Officials say it is too early to determine what, if any, actual link Mateen had with Islamic State, despite his 9-1-1 call and the group’s announcement claiming credit for the assault. Even as Islamic State has lost territory in Syria, Iraq and Libya, individuals connected or inspired by the group have carried out successful attacks in the past year in Paris, Brussels, San Bernardino, California -- and now perhaps Orlando.
In a video posted on his Facebook page in the aftermath of the shootings, Mateen’s father Seddique Mateen, who in prior posts railed against both Pakistan and Afghanistan’s government, described his son as a good, educated boy who admired and respected his parents.
“I really don’t know what the motive was behind his act and I didn’t know he was so aggressive and angry about gays,” Mateen said. He blamed Pakistan for creating mental illness in Afghan youths, saying it had brought “sorrow, terrorism and deaths” to Afghanistan.
Ramadan Period
Representative Adam Schiff of California, the top Democrat on the House intelligence committee, said in a statement that Islamic State leaders have been urging attacks during the Muslim holy period of Ramadan, which started this month. It’s also LGBT Pride month in the U.S., raising additional questions about the attack as a hate crime against the club’s gay clientele.
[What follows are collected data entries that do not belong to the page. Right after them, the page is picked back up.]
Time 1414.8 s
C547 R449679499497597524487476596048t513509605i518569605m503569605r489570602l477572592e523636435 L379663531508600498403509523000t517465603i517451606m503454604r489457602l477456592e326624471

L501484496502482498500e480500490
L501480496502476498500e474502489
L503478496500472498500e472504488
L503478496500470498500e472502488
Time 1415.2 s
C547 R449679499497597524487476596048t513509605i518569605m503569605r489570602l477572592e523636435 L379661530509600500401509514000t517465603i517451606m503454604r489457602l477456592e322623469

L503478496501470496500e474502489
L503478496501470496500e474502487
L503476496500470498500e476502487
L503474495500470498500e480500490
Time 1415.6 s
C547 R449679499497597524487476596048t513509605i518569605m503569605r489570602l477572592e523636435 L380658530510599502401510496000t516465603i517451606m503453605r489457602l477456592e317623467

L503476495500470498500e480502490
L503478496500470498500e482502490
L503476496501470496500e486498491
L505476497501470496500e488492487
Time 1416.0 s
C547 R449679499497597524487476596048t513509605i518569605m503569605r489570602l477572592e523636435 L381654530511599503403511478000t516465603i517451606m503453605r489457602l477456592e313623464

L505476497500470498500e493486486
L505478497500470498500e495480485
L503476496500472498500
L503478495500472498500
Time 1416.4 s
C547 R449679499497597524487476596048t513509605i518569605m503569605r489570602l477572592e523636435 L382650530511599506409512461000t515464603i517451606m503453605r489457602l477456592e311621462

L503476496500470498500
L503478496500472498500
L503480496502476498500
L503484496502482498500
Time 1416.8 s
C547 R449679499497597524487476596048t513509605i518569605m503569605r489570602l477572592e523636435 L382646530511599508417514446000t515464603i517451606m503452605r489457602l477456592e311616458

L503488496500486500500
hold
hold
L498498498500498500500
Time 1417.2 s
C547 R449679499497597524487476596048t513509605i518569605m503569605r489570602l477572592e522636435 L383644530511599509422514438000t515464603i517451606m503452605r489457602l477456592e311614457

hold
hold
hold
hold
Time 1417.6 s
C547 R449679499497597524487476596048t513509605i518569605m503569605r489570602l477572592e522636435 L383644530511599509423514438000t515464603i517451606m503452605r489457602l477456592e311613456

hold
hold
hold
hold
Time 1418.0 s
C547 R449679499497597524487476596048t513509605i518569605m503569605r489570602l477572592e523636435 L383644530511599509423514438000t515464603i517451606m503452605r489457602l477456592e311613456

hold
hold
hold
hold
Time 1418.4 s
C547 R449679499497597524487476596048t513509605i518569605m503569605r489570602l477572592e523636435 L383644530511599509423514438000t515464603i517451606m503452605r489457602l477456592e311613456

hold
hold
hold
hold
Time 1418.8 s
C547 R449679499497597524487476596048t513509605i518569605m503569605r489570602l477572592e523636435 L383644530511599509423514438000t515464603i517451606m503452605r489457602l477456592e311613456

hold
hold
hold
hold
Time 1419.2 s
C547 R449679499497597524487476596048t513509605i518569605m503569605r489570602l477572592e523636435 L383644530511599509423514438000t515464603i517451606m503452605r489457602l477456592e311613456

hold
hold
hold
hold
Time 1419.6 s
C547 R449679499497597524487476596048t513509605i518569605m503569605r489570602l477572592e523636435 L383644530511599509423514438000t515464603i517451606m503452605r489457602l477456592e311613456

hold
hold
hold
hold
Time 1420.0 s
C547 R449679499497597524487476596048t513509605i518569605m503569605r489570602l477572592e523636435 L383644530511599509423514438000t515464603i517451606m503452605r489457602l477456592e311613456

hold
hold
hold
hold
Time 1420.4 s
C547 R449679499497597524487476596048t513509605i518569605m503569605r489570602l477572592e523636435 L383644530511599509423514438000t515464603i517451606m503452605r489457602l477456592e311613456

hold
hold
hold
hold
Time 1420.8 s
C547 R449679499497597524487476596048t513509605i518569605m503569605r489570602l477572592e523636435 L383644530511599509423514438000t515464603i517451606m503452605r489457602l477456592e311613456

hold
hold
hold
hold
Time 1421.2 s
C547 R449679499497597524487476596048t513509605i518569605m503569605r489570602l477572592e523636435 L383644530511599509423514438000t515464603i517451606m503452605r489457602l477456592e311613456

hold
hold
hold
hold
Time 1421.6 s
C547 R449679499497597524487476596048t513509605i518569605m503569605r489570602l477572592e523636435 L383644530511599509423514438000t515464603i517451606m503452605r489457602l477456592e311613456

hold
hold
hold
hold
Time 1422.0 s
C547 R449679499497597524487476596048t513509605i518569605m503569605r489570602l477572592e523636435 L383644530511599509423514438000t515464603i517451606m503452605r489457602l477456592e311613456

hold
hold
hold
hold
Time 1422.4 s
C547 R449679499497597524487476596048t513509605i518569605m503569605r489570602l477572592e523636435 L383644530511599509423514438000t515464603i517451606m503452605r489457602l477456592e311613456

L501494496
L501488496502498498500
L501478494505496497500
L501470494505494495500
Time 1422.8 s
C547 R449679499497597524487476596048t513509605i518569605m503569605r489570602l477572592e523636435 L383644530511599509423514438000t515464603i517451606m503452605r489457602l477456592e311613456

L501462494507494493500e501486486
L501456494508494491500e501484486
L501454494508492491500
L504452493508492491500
FBI field offices around the country are constantly evaluating their surveillance operations and what investigations to prioritize, said Henry, the former FBI official who is now president of cybersecurity company CrowdStrike Services.
"The overwhelming numbers and the somewhat limited resources of the FBI do not allow them to track everybody all the time," Henry said.
The attack also points to another troubling aspect in the fight against extremism.
Seizing Territory
Early on, Islamic State was viewed as less of a direct threat to the U.S. and Europe than other groups such as al-Qaeda because it was focused on seizing territory for its claimed caliphate. But Islamic State should be seen as both an insurgency -- which is struggling to hold on to its territory -- and as a global terrorist organization, which is recording successes, said Charlie Winter, a senior research associate at Georgia State University who studies transnational jihadist movements and insurgencies.
In terms of its ability to inspire attacks, Islamic State "looks more powerful than it has before," Winter said in a phone interview from Atlanta.
One of the main unanswered questions now is whether the FBI informed local police officers in Florida so they could have kept tabs on Mateen, said Representative Peter King, a New York Republican who serves on the House Intelligence and Homeland Security committees.
"Often one incident by itself doesn’t mean anything," King said. "I hope that it turns out the FBI did share that information with the local police. If not, then that would definitely be a problem."
Coordination between the FBI and local police about suspects should have been learned from the Boston Marathon bombing in 2013, King said. Deceased bomber Tamerlan Tsarnaev came to the attention of the FBI before the attack, but that case was also closed and the information wasn’t shared with local authorities, King said.
Stopping lone-wolf attacks in the U.S. is "extremely difficult" because law enforcement and intelligence officials are limited by laws in terms of how much internet surveillance they can do of suspects, as well as by the resources they have, King said.
"In many ways it’s searching for a needle in the haystack," King said. "The FBI doesn’t have the personnel to keep tabs on everybody."